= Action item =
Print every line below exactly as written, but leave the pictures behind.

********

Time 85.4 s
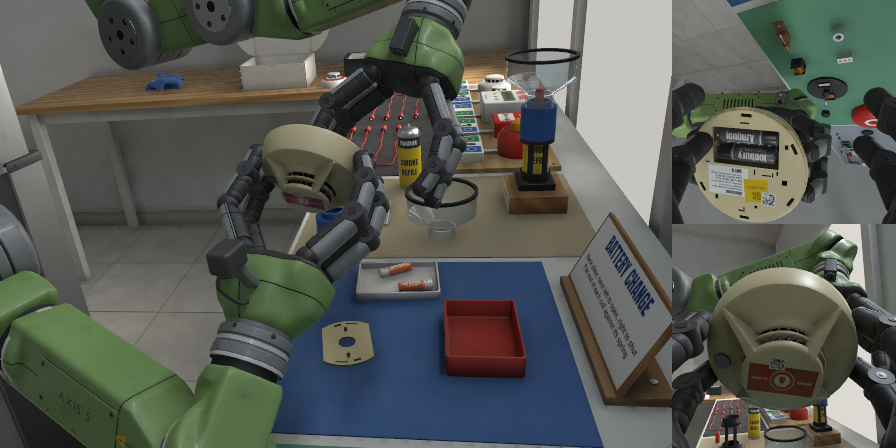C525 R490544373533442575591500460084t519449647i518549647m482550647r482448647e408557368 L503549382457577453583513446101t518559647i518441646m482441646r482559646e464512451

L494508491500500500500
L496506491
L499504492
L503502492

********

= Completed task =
Time 85.4 s
C525 R490544373533442575591500460084t519449647i518549647m482550647r482448647e408557368 L503549382457577453583513446101t518559647i518441646m482441646r482559646e464512451

L494508491500500500500
L496506491
L499504492
L503502492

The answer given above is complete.